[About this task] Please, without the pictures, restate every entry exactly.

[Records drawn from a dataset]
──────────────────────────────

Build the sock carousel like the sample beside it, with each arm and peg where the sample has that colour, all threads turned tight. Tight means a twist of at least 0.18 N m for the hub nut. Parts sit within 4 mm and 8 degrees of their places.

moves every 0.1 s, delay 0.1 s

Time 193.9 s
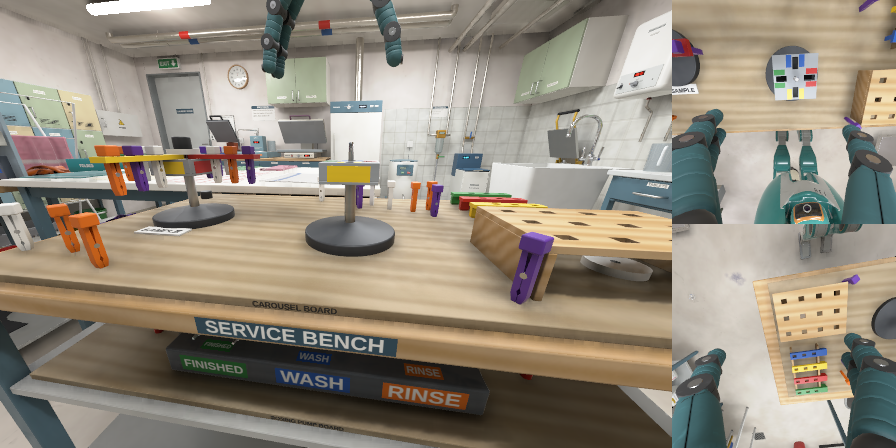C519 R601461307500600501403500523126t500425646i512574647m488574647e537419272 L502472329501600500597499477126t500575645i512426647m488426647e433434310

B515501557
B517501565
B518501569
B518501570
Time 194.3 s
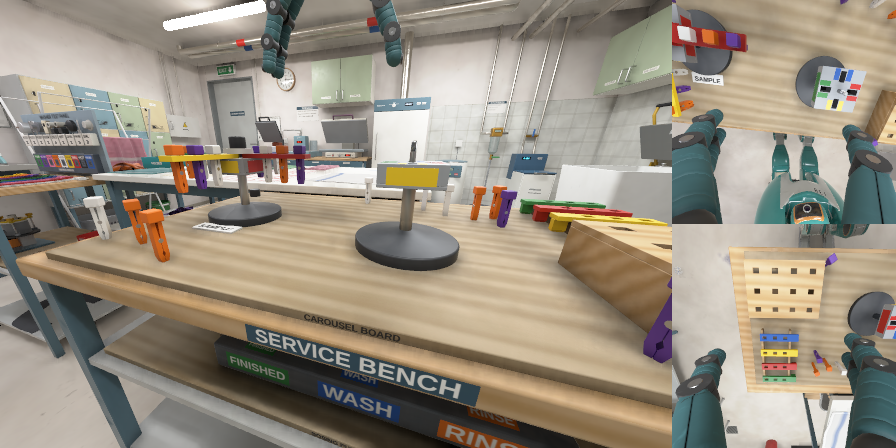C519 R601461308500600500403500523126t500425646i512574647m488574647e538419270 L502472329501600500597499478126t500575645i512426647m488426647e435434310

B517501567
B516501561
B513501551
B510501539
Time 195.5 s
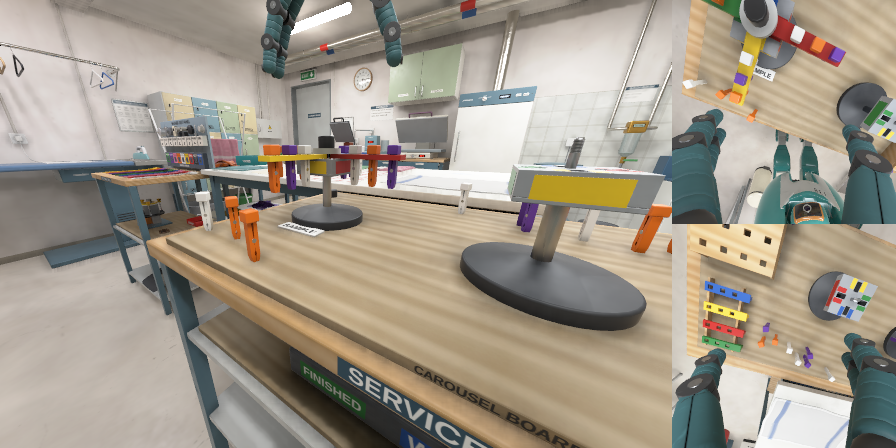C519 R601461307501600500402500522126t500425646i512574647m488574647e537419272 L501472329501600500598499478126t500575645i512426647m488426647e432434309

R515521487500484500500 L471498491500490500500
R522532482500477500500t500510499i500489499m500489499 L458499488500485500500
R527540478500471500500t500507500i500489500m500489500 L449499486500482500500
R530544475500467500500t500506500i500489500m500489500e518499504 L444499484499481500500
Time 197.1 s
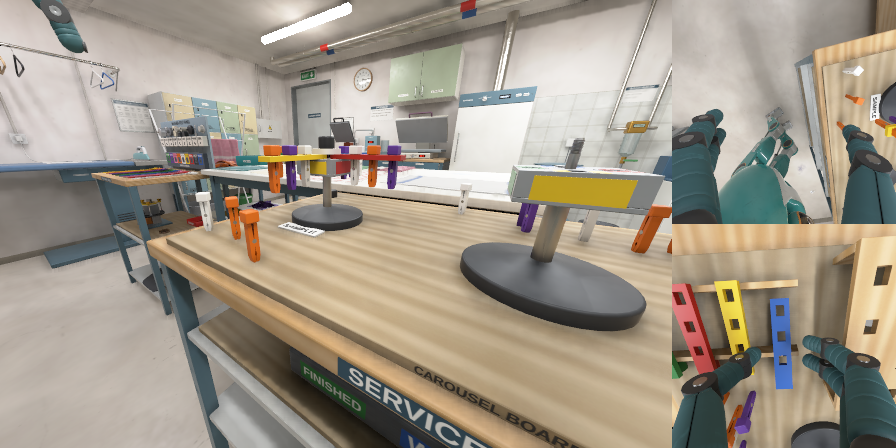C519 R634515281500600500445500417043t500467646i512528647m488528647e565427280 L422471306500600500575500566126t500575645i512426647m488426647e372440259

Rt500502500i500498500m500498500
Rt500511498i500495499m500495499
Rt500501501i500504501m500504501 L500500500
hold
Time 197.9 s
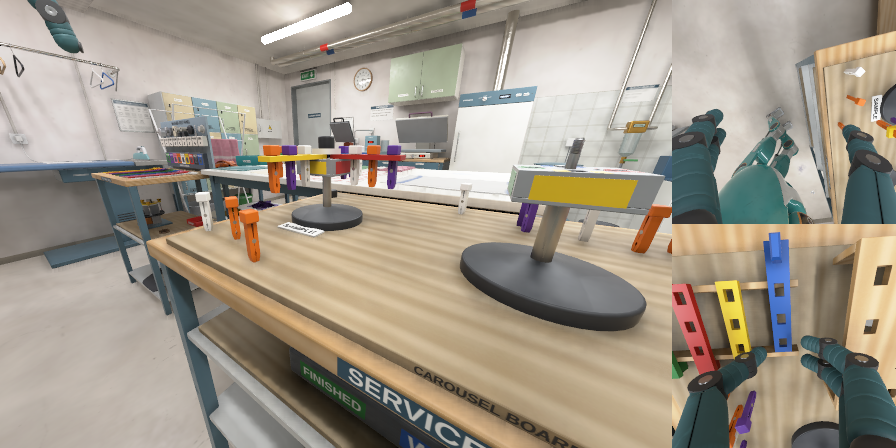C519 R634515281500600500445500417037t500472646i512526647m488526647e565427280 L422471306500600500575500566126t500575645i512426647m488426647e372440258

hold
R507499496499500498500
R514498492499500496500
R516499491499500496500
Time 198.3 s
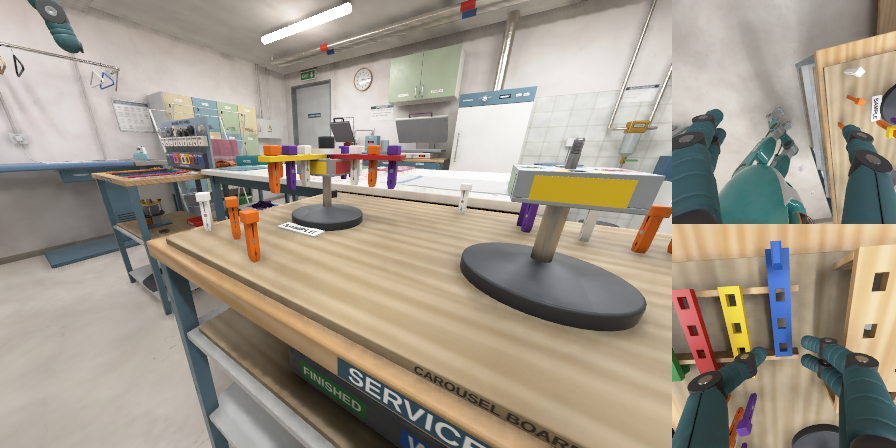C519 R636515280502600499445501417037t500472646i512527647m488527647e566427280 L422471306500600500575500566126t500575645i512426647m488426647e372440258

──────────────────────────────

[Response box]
Build the sock carousel like the sample beside it, with each arm and peg where the sample has that colour, all threads turned tight. Tight means a twist of at least 0.18 N m for the hub nut. Parts sit within 4 mm and 8 degrees of their places.

moves every 0.1 s, delay 0.1 s

Time 193.9 s
C519 R601461307500600501403500523126t500425646i512574647m488574647e537419272 L502472329501600500597499477126t500575645i512426647m488426647e433434310

B515501557
B517501565
B518501569
B518501570
Time 194.3 s
C519 R601461308500600500403500523126t500425646i512574647m488574647e538419270 L502472329501600500597499478126t500575645i512426647m488426647e435434310

B517501567
B516501561
B513501551
B510501539
Time 195.5 s
C519 R601461307501600500402500522126t500425646i512574647m488574647e537419272 L501472329501600500598499478126t500575645i512426647m488426647e432434309

R515521487500484500500 L471498491500490500500
R522532482500477500500t500510499i500489499m500489499 L458499488500485500500
R527540478500471500500t500507500i500489500m500489500 L449499486500482500500
R530544475500467500500t500506500i500489500m500489500e518499504 L444499484499481500500
Time 197.1 s
C519 R634515281500600500445500417043t500467646i512528647m488528647e565427280 L422471306500600500575500566126t500575645i512426647m488426647e372440259

Rt500502500i500498500m500498500
Rt500511498i500495499m500495499
Rt500501501i500504501m500504501 L500500500
hold
Time 197.9 s
C519 R634515281500600500445500417037t500472646i512526647m488526647e565427280 L422471306500600500575500566126t500575645i512426647m488426647e372440258

hold
R507499496499500498500
R514498492499500496500
R516499491499500496500
Time 198.3 s
C519 R636515280502600499445501417037t500472646i512527647m488527647e566427280 L422471306500600500575500566126t500575645i512426647m488426647e372440258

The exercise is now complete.